I'll try to get my hands on the AD&D DMG when the re-release comes out, but at the moment I don't own any RPG products from before 2008. I realize I should have researched my statement more thoroughly, and I'm sorry to have offended you.

Regardless, the Cleric of philosophy is an option that has been available for over 10 years, and it would suck for 5e to remove that option when it's supposed to be the unity edition that lets people play whatever they want.

I cannot give XP to GX.Sigma again so soon, so I'll state my (brief) agreement here:
Yes! A unifying edition should include each option that the edition is attempting to unify.
 

I'll take a stab at this. There have been several campaign worlds where clerics are not simply puppets of the gods. This is the assumption in most campaign worlds, as this is a very DnD thing. However it does go against many other fantasy worlds. I think the OP, and I feel the same way, that the cleric can fill more than one role in a campaign world than just a puppet of a god. Again I don't think that this precludes that notion but can be written to accommodate both concepts of the class.

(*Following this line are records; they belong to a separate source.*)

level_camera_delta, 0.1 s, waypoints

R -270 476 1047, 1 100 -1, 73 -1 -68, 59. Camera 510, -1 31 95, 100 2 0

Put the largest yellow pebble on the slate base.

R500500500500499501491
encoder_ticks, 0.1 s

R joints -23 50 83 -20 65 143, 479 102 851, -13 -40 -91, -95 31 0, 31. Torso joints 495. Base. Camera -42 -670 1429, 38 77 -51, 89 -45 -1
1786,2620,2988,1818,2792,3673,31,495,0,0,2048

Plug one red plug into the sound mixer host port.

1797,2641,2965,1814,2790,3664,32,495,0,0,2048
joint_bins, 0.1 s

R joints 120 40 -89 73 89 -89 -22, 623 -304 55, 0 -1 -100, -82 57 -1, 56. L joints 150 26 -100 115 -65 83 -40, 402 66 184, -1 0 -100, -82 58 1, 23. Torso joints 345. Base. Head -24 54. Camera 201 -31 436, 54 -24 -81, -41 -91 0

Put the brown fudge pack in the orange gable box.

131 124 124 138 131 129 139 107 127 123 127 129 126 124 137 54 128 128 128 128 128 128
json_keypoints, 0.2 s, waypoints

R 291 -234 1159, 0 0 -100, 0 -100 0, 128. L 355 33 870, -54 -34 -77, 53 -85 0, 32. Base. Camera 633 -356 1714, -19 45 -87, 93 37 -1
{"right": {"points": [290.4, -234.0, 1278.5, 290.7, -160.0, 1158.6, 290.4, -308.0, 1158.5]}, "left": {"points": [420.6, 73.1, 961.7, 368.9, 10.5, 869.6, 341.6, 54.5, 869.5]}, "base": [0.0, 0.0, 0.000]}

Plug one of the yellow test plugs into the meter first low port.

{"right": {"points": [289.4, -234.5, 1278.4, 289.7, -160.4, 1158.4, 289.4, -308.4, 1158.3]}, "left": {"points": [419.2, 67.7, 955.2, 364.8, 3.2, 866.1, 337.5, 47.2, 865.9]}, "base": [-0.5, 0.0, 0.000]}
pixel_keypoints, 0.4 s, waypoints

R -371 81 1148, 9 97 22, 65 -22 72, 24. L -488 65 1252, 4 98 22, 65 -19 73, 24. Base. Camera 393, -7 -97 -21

I will give you an example. Suppose an inventive DM wanted to have his campaign world set in an 1890's like fantasy world with steam power and all that. He does not want to have organized clergy being clerics perhaps clerics in this world are mystics who learn secrets through meditation and hidden unknowable knowledge that cannot be learned by those who do not tap into that inner of most inner spiritual unknowns. Cool, right? But if the class is written with the assumption that powers are granted by a single god of many, this class may not work in the campaign without a bunch of house rule tweaks.

Bottom line is it can be written to accommodate more than one campaign world assumption. Open design vs closed more specific design.
 

To clarify my position: while i pointed out that clerics of philosophies are clearly a 3Ed innovation, I think they're a GOOD innovation. Definitely something to be kept.

However, I still maintain that their CD power should be linked to their ethos; to their Domains.
 

Quite like alot of the idea's puit forward here.

I especially like the notion that not EVERY cleric turns undead. That the ability to turn undead is a related to who you worship. I think that would be a worthy evolution for releasing undead from this unique position of
a) Being hyper-vulnerable if you have a cleric, and
b) Being designed super tough to accomodate, making them unnecesarily too hard if you dont have a cleric.

I like it because it clears up the potential design and usage of undead monsters.